Здесь неуместно вдаваться во всяческие подробности, касающиеся пьесы “На дне”. Жизнь пьесы на протяжении длительного времени — сплошной литературный и театральный триумф. Для лево-социалистического сознания, особенно для идеологической мифологии в СССР, пьеса имела культово-воспитательное значение. Некоторые фразы из нее, такие как “Всё в человеке, всё для человека!” и подобные, стали “скрижалями” советского мировоззрения и поведения.
Горький писал пьесу в 1902 году. 18 декабря на сцене Московского художественного театра состоялась ее премьера. Отдельные издания появились в 1903 году в Мюнхене и Санкт-Петербурге. Полное название пьесы — “«На дне». Картины. Четыре акта”. Успех пьесы в России и Европе, общественно-политический резонанс были огромны. Некоторые театральные представления перерастали в манифестации. Интересно суждение автора о знаменитом монологе Сатина: “Речь Сатина о человеке-правде бледна. Однако — кроме Сатина — ее некому сказать, и лучше, ярче сказать — он не может”.
Вот и начинает просматриваться то, что так сильно и неожиданно задело Горького. В очерке “Драма на дне” Анненский с прихотливой пластичностью и музыкальностью, даже своевольно, в форме быстрого пересказа, подчинил себе пространство пьесы, обронив при этом множество чудных и глубоких мыслей. Удивительна содержательная плотность очерка. Чего стоит лишь одна такая фраза: “Так, драгоценный остаток мифического периода — герой , человек божественной природы, избранник, любимая жертва рока, заменяется теперь типической группой, классовой разновидностью.
Драматургия пьесы “На дне” имеет несколько характерных черт. В пьесе три главных элемента: 1) сила судьбы, 2) душа бывшего человека и 3) человек иного порядка, который своим появлением вызывает болезненное для бывших людей столкновение двух первых стихий и сильную реакцию со стороны судьбы”. Согласимся, мы совсем не избалованы суждениями такой сдержанной и благородной силы о прославленной пьесе!
Вершина свободной и властной мысли Анненского в последних строках статьи. Им предшествует выдержка из монолога Сатина: “Человек может верить и не верить... Это его дело! Человек свободен... он за всё платит сам: за веру, за неверие, за любовь, за ум. Человек за всё платит сам, и потому он свободен! Человек — вот правда! Что такое человек? Это не ты, не я, не они... Нет! Это ты, я, они, старик, Наполеон, Магомет в одном! Понимаешь? Это огромно.
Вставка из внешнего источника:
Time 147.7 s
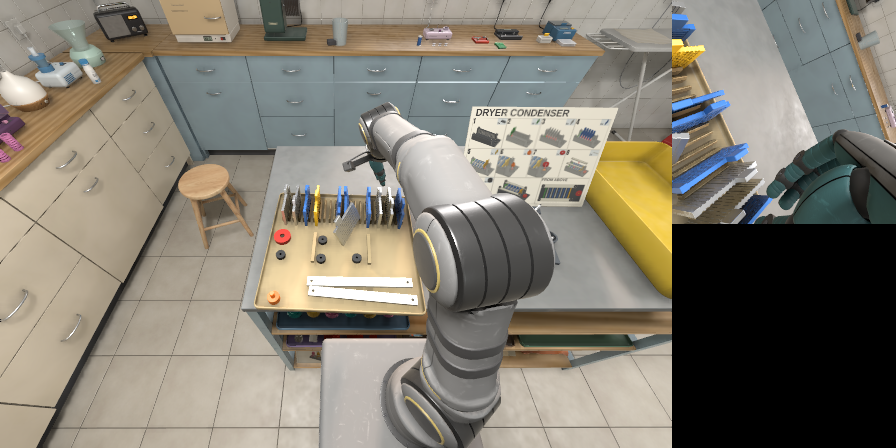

В этом все начала и концы. Всё в человеке, всё для человека! Существует только человек — всё же остальное дело его рук и мозга! Человек! Надо уважать человека! Не жалеть... не унижать его жалостью... уважать надо!..”.
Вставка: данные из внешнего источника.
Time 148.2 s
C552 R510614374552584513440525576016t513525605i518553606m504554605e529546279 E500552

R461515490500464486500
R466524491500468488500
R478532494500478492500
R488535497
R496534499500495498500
Венчает эту славную риторику и весь очерк “еврипидовская” интонация Анненского: “Слушаю я Горького-Сатина и говорю себе: да, всё это, и в самом деле, великолепно звучит. Идея одного человека, вместившего в себя всех, человека-бога (не фетиша ли?) очень красива. Ох, гляди, Сатин-Горький, не страшно ли уж будет человеку-то, а главное, не безмерно ли скучно ему будет сознавать, что он — всё, и что всё для него и только для него?..”.
Статья завершена до августа 1905 года. Нынче его уже невозможно представить чисто календарно — этот 1905-й.